Muhammad Rizwan Ali, Murat Serdar Aygul, Deokjung Lee
Nuclear Science and Engineering | Volume 200 | Number 1 | March 2026 | Pages S754-S769
Note | doi.org/10.1080/00295639.2025.2502714
Articles are hosted by Taylor and Francis Online.
This article presents the novel algorithmic developments and performance analysis of the GPU-optimized REActor Physics Monte Carlo (GREAPMC) graphical processing unit (GPU)–accelerated multigroup Monte Carlo (MC) code tailored specifically for pressurized water reactor simulations. GREAPMC tackles the thread divergence issue inherent in history-based neutron tracking on GPUs by introducing two new optimization strategies. The first novel approach dynamically replaces inactive particles with new ones during the execution of the transport loop, while the second strategy enhances efficiency by capping the history length during active cycles at a predefined maximum number of interactions.
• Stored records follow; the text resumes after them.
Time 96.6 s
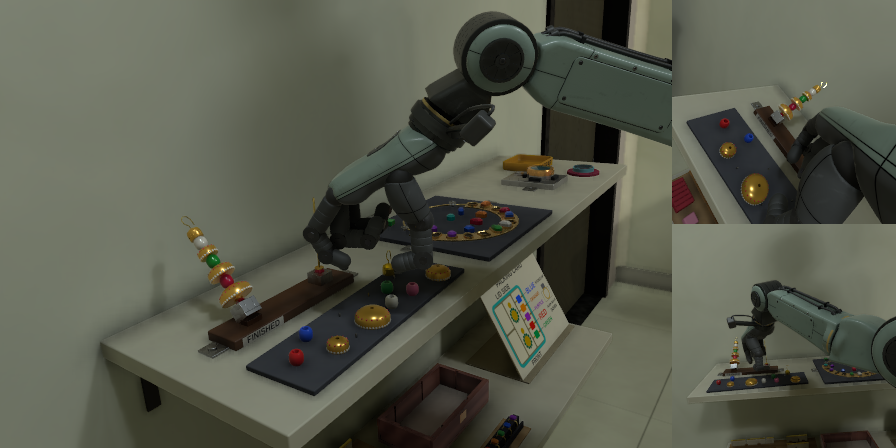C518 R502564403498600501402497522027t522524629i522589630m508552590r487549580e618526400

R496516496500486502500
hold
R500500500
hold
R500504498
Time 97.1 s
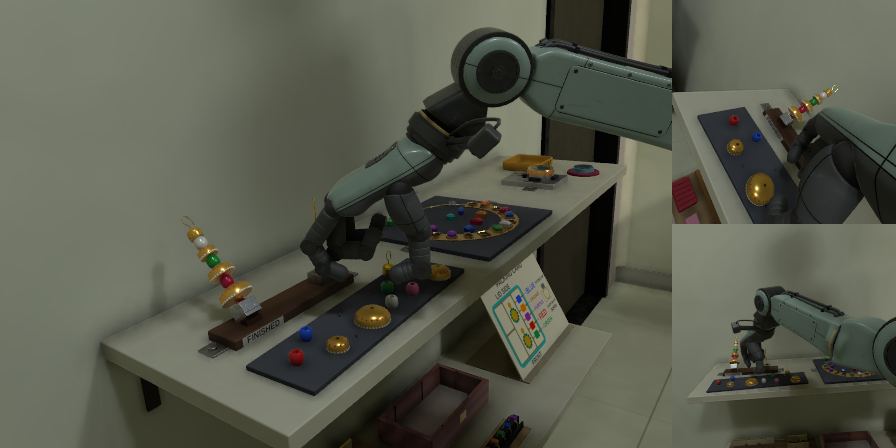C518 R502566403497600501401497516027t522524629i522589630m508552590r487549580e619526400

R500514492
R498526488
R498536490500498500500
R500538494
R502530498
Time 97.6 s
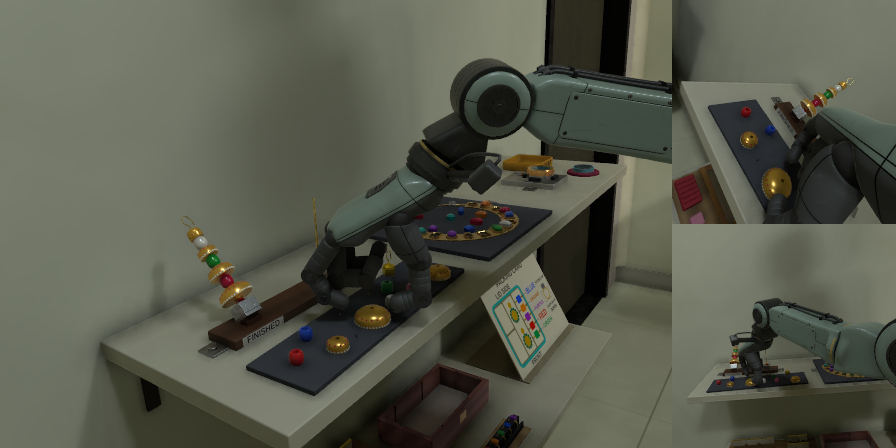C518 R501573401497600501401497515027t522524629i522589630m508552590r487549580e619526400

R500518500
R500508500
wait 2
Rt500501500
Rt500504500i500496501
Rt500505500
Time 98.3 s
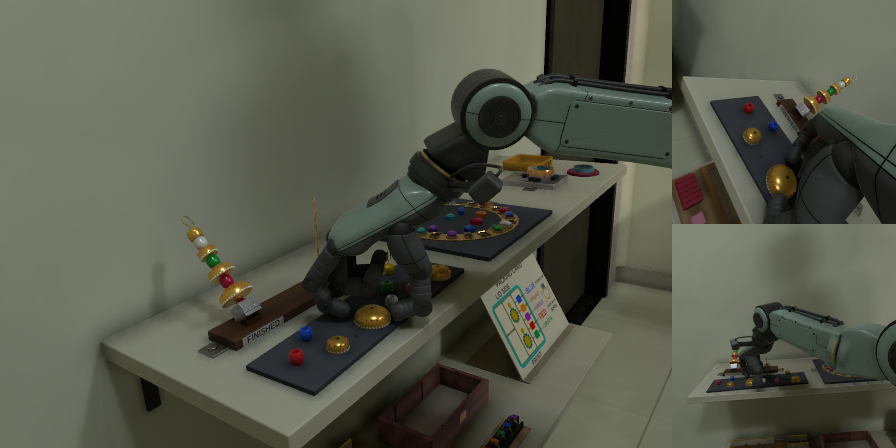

Subsequently, it sorts and invokes the kernel with only the surviving neutrons. The maximum number of interactions is automatically adjusted while considering cycle time during inactive cycles. Both methods significantly accelerate computation compared to MCS, a high-fidelity MC code developed at Ulsan National Institute of Science and Technology, with the latter approach demonstrating the most substantial acceleration. GREAPMC further enhances efficiency by adopting cell-based geometry modeling. This approach eliminates cell search overhead, ensuring consistent execution times even as the number of cells increases. Overall, these algorithmic developments in GREAPMC achieve substantial computational acceleration against MCS. A single GPU card in this study demonstrates performance equivalent to approximately 570 cores from the specific CPU model used.